I have hundreds of citations of peer-reviewed papers on this stuff, and there is more every week.
Yes pink and blue are cultural, but the power behind them is that the brain identifies with others of ones own sex and uses such culturally provides signs in the process. There are “inborn” filters that ensure that. Neonates react differently to adults of their own sex. And adults probably do the same to babies, and each other, for the same reason. Are you aware of mirror-neurons and how we learn automatically simply by seeing or hearing? If your eyes are watching other females or your ears listening to them you learn from females. Nothing cultural to the process, just the content.
And then there’s the mental effect, as a person develops, of being in the body. Smaller, more vulnerable, perhaps attractive to males, competitor to other females. Should they not be regarded as physical effects?
Gender is not largely some vast conspiracy, but a sometimes ill-fitting accumulated collection of ways of handling common facts about males and females. And then with some prejudice and religious baggage on top.
> While I used to use the term “core gender identity” I no longer
> use that term and now use “core sex identity” for the sense of
> being male or female. Gender, masculinity and femininity are
> social constructs.
It really does not matter what word you use for it. The standard usage in English is “gender identity” and you omitted to qualify your statements with “Beyond basic biological instincts”. You also failed to point out you use a different term. And the “feminists” (actually only a faction) you were echoing don’t make any such distinction. For them, as you know, “Gender identity” is a social construct, and thus we are, to them, not “Born Transsexual”.

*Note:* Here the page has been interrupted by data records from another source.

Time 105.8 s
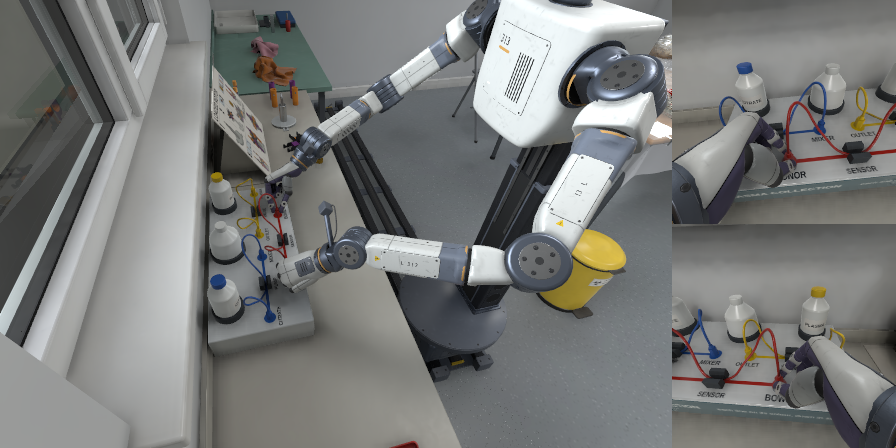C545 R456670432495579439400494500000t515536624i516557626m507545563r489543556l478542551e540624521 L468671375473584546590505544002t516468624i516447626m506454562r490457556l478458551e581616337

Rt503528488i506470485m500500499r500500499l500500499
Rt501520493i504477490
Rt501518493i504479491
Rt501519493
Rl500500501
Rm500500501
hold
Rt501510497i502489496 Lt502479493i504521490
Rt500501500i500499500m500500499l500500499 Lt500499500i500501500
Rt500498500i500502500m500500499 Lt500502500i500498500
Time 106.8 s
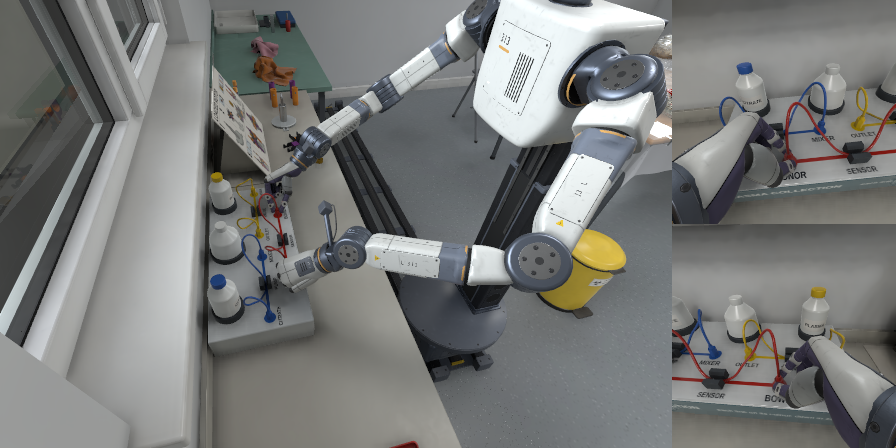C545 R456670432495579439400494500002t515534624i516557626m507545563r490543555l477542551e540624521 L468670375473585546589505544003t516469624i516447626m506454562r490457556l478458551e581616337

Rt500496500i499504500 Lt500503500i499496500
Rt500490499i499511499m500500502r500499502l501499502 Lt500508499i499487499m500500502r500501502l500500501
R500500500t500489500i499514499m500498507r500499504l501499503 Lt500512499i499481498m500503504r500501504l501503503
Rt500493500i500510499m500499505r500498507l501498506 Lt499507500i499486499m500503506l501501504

August 6, 2010 at 10:17 pm
Where to begin — oh, I know —- before Suzan and I came up with Women Born Transsexual we politely asked if folks would kindly say, “transgender and transsexual” — we were laughed at. Next we were called elitist. then we were attacked by all sorts of folks — from all sides.
Women Born Transsexual is now a part of “the vocabulary”.
I’ve even seen more and more cases of folks saying, posting, writing, “transsexual and transgender”.
Suzan, among others, started using, “LGBT/T” — I have seen more and more instances of that being used.
So, if the common usage, “gender identity” is seen as having unintended consequences, or does not convey the desired meaning — or if “core sexual identity” just seems to work better — it may well begin to replace the current language.
Given how Women Born Transsexual, LGBT/T, and transgender and transsexual have become more common in conversation — how can attempting to clarify issues be anything but “a good thing” (as Martha Stewart says).